Peut-être pensez-vous que tout a déjà été dit à ce sujet. Ce n’était point l’avis d’Émile Zola lui-même : «J’ai comme le sentiment, écrivait-il avec une mélancolie profonde que justifiait les violentes attaques dont il était l’objet, qu’on me découvrira vingt ans ou cinquante ans après ma mort». Je pense aussi, Messieurs, que l’heure de la justice intégrale sonnera tôt ou tard pour lui, et alors, la ville d’Aix, où Émile Zola vécut son enfance et une partie de sa libre jeunesse, où il apprit à aimer la nature dont il fut le chantre souvent magnifique, la vieille et charmante cité provençale tout entière s’honorera d’avoir, la première, rendu un juste hommage à ce grand homme de lettres.
Il ne fut point, comme certains l’ont prétendu, un phénomène ou une exception dans notre littérature. Il apparaît, au contraire, comme le descendant et l’héritier d’une nombreuse famille intellectuelle d’artistes, de penseurs et de poètes. Il a pour aïeux, d’une part, Alfred de Musset et Victor Hugo ; d’autre part Balzac et Flaubert ; d’autre part encore, Auguste Comte et Taine. Il tient à la fois aux uns et aux autres par quelque côté de son génie. À tous, il a emprunté quelque chose : aux romantiques, leur lyrisme, leur souffle d’épopée et aussi parfois leurs exagérations ; aux premiers naturalistes, leur amour du document, leur belle santé, leur admirable humanité ; aux positivistes, leur méthode analytique et leur doctrine basée sur les données précises de la science et de l’expérience.
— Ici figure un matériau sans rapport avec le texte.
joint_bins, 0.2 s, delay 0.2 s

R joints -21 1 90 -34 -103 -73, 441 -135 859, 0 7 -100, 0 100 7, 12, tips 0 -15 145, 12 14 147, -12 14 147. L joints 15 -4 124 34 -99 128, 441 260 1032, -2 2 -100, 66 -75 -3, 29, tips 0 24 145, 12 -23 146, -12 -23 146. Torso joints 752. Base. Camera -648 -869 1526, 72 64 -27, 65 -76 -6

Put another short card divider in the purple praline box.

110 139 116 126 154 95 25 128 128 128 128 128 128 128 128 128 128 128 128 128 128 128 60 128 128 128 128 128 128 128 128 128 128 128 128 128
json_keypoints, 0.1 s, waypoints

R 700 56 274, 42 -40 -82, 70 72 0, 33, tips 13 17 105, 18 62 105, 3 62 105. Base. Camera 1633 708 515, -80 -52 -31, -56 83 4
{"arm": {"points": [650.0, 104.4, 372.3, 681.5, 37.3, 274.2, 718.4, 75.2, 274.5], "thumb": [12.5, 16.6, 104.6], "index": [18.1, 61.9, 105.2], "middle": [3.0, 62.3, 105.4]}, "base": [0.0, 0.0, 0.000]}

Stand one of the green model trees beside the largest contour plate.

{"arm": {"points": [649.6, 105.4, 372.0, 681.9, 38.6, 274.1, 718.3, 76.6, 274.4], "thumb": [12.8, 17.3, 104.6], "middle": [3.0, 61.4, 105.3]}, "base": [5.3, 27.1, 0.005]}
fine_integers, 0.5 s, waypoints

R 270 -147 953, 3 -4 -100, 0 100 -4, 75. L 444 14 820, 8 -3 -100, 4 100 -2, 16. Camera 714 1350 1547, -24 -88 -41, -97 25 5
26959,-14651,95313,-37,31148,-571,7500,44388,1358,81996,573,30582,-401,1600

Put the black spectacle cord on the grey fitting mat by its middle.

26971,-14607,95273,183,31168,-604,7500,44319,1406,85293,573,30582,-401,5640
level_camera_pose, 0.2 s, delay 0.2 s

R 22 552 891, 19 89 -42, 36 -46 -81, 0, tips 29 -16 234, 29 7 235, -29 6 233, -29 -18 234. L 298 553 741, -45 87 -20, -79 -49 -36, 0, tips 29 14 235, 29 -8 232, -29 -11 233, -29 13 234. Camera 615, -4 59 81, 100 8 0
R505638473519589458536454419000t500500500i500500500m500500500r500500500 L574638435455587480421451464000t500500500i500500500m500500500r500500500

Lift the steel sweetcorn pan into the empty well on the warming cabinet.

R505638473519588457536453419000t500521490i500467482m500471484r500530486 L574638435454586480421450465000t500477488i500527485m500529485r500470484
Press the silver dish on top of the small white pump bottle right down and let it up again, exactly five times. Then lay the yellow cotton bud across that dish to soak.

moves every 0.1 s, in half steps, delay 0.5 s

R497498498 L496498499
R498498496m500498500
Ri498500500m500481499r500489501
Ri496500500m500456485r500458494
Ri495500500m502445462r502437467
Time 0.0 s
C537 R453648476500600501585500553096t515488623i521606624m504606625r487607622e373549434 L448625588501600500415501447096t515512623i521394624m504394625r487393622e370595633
D’abord, on demeure saisi d’étonnement devant ces quarante volumes composant une œuvre unique, un tout qui fut arrêté d’avance dans un cadre précis, et l’on ne peut qu’éprouver un profond respect pour le rude homme qui, à travers une époque hésitante et troublée, a pu réaliser tout entière et telle qu’il l’avait conçue, dès l’âge de vingt-cinq ans, cette gigantesque entreprise, avec une sorte de discipline presque héroïque, dédaigneux des outrages, opposant une conviction hautaine à toutes les fureurs, offrant enfin le beau spectacle de son immuable foi en ce qu’il croyait être la vérité.
C’est peut-être le plus prodigieux effort que nous ayons à constater dans notre littérature. Beaucoup de romanciers furent sans doute aussi féconds qu’Émile Zola, mais aucun ne nous a laissé une œuvre aussi solidement unie que cette Histoire naturelle et sociale d’une famille sous le Second Empire. Les uns, comme Dumas père, puisèrent indifféremment leurs sujets dans toutes les époques, les varièrent au gré d’une imagination merveilleuse et fantasque ; les autres abordèrent tous les genres. Nulle part, enfin, dans l’art pur, nous ne retrouvons au même degré ce puissant esprit de suite, cette grandeur logique qui caractérisèrent Zola.
Être vrai, peindre fidèlement tous les milieux, toutes les classes et tous les travaux d’une société, embrasser la vie entière avec ses tristesses et ses douleurs, ses poésies et ses joies, ses beautés et ses laideurs, bâtir une œuvre documentée mais aussi variée que la réalité, que la nature elle-même, s’effacer cependant derrière les événements et, comme conclusion, s’en tenir à la leçon sévère des faits impartialement exposés, telle fut, du moins dans la première et la plus féconde partie de sa carrière, l’esthétique d’Émile Zola.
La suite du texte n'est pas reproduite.